For instance, in the months leading up to the invasion of Iraq, President Bush and members of his administration suggested that links existed between Saddam Hussein and al-Qaeda. Published reports of the links began in late December, 1998. In January, 1999, Newsweek magazine published a story about Saddam and al-Qaeda joining forces to attack U.S. interests in the Gulf Region. ABC News broadcast a story of the link between the two soon after. ABC News video report Polls suggest that a majority of Americans believe that Saddam Hussein was linked to the attacks of September 11, 2001. Although it has been the position of the Bush Administration an investigation by the 9/11 Commission found no credible evidence that Saddam Hussein helped al-Qaeda with the 9/11 attacks.
Regardless of whether or not the Bush administration was deliberately misleading the people, wrong information was distributed.
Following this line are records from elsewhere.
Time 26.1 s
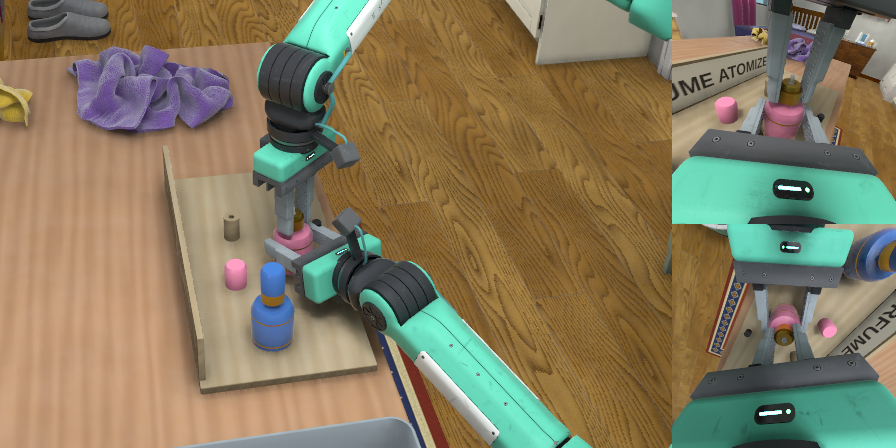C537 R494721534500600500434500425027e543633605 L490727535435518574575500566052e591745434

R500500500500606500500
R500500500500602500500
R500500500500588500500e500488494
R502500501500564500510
Perhaps the most infamous example is the now totally debunked theory that Saddam had weapons of mass destruction.
Amnesty International Secretary General Irene Khan criticized the use of pro-humanitarian arguments by Coalition countries prior to its 2003 invasion of Iraq, writing in an open letter: "This selective attention to human rights is nothing but a cold and calculated manipulation of the work of human rights activists. Let us not forget that these same governments turned a blind eye to Amnesty International’s reports of widespread human rights violations in Iraq before the Gulf War."7

Nuclear proliferation

Oxford Research Group has predicted that the actions of the United States in the "war on terrorism" may lead to an increase in nuclear proliferation in terrorist groups arising from instability.3 It is also argued, by Ian Williams, that the status of the United States as an unmatched conventional military power will result in widespread nuclear proliferation among states which feel threatened by the U.S.4. The rationale for this development is, that until now, it never has happened that a nuclear-armed country was invaded by military means.
The Bush administration itself advocated first strike with nuclear weapons against non-nuclear nations, in a reversal of all previous nuclear nonproliferation treaties and non-first-strike policies against either nuclear or non-nuclear nations. [8] [9] [10] [11] [12] [13] [14] Such nuclear use, threat, weapon program, or speculation by any other nation would immediately be called "Terroristic"; thus erasing the most important distinction between terrorism and the war on terror: that massive destruction of civilians cannot be done purely the carefully planned initiative of the "anti-terrorism" side. And yet at every opportunity Bush spoke about it, the purpose was for inflicting terror on the enemies of America.